Distribution of evidential markers in a Cuzco Quechua corpus

Authors

DOI:

https://doi.org/10.3765/plsa.v10i1.5899

Keywords:

Evidentiality , focus, discourse connectors, Cuzco, Quechua, speaker gender, constituent marking

Abstract

Due to contact, several varieties of Quechua are losing evidential markers. Using a Cuzco Quechua corpus (Macedo et al., 2022), we present the distribution of evidential markers -mi (-n,-ni), -si (-s, -sis), and -chá on discourse connectors  (DCs) (Sanchez et. al., 2021) and sentence-level constituents (subject, object, verb, and adverb).
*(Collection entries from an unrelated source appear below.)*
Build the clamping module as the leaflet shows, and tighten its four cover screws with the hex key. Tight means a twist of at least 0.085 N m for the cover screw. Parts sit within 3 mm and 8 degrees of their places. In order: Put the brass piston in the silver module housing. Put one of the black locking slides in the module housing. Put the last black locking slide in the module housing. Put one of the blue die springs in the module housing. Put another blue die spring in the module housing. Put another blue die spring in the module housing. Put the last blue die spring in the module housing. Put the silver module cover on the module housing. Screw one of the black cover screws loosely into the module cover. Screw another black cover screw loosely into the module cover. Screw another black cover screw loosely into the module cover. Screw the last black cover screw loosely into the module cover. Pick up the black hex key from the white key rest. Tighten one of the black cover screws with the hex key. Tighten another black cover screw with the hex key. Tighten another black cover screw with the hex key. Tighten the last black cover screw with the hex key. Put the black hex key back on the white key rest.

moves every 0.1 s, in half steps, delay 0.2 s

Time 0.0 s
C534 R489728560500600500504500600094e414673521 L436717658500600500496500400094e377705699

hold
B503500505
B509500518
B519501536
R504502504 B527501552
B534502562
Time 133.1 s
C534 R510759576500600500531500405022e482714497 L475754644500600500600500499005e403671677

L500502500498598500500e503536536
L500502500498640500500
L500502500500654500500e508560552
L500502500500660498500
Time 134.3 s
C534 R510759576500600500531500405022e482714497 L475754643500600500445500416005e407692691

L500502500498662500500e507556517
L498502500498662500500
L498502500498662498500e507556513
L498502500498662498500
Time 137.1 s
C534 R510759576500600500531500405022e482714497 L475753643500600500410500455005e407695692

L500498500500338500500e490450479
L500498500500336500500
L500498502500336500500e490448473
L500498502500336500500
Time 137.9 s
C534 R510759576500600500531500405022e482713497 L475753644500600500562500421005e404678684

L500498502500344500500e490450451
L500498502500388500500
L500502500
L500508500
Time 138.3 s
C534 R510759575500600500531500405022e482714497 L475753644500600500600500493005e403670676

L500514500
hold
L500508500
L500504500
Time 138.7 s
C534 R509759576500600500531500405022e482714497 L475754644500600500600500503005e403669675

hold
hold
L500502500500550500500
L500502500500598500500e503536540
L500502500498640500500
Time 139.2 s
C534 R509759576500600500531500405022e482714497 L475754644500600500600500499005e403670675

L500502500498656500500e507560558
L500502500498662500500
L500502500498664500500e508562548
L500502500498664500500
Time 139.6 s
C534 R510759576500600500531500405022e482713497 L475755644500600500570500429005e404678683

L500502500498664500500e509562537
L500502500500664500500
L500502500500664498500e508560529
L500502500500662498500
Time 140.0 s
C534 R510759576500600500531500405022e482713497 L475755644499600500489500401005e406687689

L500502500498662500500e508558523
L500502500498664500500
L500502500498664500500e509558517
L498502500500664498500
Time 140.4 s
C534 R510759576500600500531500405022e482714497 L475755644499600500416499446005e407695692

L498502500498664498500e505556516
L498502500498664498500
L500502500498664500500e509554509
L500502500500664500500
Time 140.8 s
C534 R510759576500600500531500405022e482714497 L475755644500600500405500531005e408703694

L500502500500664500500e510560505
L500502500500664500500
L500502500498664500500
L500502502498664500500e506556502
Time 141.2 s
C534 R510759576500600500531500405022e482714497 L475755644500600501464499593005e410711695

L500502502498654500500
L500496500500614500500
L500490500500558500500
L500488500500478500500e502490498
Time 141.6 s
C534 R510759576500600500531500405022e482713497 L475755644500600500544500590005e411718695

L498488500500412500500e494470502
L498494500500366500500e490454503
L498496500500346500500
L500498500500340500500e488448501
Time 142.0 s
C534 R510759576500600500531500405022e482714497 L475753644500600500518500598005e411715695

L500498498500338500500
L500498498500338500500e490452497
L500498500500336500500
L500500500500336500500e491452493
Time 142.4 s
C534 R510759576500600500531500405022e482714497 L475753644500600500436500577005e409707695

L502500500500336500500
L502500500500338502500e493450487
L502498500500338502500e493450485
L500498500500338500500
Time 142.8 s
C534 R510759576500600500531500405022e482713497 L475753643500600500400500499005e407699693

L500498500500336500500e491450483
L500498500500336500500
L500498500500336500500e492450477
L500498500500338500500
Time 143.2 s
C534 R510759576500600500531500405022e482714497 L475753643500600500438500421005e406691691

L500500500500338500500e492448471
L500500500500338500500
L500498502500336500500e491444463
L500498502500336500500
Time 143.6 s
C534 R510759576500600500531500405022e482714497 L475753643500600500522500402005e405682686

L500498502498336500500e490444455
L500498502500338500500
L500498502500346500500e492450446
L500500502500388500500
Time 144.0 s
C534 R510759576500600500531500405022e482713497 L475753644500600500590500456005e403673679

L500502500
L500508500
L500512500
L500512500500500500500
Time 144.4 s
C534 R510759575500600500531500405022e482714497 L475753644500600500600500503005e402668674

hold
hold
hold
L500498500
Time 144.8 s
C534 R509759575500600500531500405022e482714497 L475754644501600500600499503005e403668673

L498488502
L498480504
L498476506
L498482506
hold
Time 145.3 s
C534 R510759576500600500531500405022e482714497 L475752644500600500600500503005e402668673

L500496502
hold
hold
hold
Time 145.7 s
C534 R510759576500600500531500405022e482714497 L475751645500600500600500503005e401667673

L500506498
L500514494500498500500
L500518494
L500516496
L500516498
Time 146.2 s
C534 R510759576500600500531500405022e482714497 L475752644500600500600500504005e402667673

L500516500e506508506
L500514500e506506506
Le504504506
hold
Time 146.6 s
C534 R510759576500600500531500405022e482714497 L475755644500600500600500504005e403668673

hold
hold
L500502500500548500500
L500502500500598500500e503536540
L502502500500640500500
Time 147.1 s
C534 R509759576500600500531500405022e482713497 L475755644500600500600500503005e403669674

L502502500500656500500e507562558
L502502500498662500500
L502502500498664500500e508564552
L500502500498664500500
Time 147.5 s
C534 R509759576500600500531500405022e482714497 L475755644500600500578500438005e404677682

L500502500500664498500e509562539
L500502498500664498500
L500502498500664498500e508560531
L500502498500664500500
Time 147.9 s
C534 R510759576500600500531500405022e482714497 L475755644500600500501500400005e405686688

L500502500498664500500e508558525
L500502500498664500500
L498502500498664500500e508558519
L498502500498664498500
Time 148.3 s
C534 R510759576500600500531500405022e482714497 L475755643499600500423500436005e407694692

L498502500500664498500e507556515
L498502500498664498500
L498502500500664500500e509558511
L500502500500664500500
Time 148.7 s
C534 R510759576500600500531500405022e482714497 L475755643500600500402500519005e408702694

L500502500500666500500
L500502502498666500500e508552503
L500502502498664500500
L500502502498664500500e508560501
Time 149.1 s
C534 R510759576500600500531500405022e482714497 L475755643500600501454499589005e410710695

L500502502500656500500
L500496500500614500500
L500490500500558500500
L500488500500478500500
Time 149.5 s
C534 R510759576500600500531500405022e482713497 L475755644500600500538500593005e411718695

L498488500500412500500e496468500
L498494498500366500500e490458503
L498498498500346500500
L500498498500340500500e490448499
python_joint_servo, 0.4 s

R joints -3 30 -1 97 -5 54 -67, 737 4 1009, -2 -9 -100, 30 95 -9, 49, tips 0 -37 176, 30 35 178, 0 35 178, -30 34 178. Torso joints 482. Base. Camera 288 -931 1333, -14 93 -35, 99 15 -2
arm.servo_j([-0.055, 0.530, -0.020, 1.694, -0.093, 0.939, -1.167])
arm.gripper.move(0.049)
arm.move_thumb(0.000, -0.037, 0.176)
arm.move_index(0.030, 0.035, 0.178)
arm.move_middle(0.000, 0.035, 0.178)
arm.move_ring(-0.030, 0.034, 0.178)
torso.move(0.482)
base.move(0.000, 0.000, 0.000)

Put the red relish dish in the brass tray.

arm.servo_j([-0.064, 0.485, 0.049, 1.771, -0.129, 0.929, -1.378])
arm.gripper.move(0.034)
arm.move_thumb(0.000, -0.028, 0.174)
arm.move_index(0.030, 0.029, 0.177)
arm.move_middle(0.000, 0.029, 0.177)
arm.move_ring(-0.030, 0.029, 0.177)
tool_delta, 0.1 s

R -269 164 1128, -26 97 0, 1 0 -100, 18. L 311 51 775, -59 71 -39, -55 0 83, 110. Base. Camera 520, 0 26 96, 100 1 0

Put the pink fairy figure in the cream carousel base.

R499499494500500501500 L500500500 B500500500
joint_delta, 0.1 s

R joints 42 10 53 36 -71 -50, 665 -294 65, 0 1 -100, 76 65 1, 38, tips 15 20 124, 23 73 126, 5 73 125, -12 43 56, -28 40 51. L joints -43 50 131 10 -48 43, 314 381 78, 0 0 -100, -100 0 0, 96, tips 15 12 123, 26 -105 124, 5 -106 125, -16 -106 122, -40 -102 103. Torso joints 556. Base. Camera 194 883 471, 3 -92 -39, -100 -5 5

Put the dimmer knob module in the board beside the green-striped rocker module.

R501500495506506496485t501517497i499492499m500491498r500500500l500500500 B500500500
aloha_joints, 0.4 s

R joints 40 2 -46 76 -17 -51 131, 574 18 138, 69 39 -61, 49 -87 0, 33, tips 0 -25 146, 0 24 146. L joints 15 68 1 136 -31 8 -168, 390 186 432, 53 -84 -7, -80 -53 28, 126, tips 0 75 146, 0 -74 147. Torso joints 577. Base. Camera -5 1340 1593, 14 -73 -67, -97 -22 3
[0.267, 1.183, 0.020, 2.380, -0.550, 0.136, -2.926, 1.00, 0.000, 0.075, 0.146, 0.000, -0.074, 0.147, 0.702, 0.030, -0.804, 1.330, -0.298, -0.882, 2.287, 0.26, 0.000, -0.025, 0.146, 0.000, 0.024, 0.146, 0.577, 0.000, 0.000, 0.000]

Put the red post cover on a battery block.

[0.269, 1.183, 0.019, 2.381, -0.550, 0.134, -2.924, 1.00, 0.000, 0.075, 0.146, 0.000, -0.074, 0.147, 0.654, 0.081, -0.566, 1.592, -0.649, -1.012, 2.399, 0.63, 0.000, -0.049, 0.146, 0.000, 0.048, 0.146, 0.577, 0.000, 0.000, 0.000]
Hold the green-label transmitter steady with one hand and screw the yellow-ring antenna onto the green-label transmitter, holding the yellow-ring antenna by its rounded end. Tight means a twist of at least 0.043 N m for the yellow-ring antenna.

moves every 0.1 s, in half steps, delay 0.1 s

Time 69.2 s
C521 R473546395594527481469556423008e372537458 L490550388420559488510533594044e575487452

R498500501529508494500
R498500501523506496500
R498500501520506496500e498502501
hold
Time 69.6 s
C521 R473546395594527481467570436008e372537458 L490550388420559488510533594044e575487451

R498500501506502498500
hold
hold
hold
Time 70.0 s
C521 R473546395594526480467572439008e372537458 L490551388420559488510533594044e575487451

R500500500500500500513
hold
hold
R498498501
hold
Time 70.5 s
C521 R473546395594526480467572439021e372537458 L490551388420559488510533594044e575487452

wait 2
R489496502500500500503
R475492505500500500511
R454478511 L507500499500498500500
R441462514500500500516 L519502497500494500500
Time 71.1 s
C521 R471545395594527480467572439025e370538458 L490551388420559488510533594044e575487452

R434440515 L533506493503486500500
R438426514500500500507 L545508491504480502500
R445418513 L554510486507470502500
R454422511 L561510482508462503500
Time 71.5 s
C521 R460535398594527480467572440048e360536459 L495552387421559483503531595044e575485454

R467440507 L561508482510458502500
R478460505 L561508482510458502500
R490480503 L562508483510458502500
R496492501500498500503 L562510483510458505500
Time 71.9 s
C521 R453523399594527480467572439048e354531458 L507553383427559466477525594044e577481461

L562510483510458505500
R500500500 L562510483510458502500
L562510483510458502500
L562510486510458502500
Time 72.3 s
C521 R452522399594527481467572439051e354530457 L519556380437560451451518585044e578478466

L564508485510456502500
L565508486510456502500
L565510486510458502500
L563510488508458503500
To determine how DCs and constituents are marked with evidentiality, we analyze a corpus of semi-structured interviews in Quechua (N=29; 995 utterances total). 3.42% of evidential suffixes were found on DCs and 96.58% on constituents indicating that their syncretic nature (focus and evidentiality) is at play in constituents. A GLMM suggests that evidential type (-mi, -si and -chá) is predictors of DC and constituent marking. -mi is more likely to appear in both syntactic positions, while -si shows the greater shift from DC to constituents (p<0.05). Men are also more likely to mark DCs and less likely to mark constituents.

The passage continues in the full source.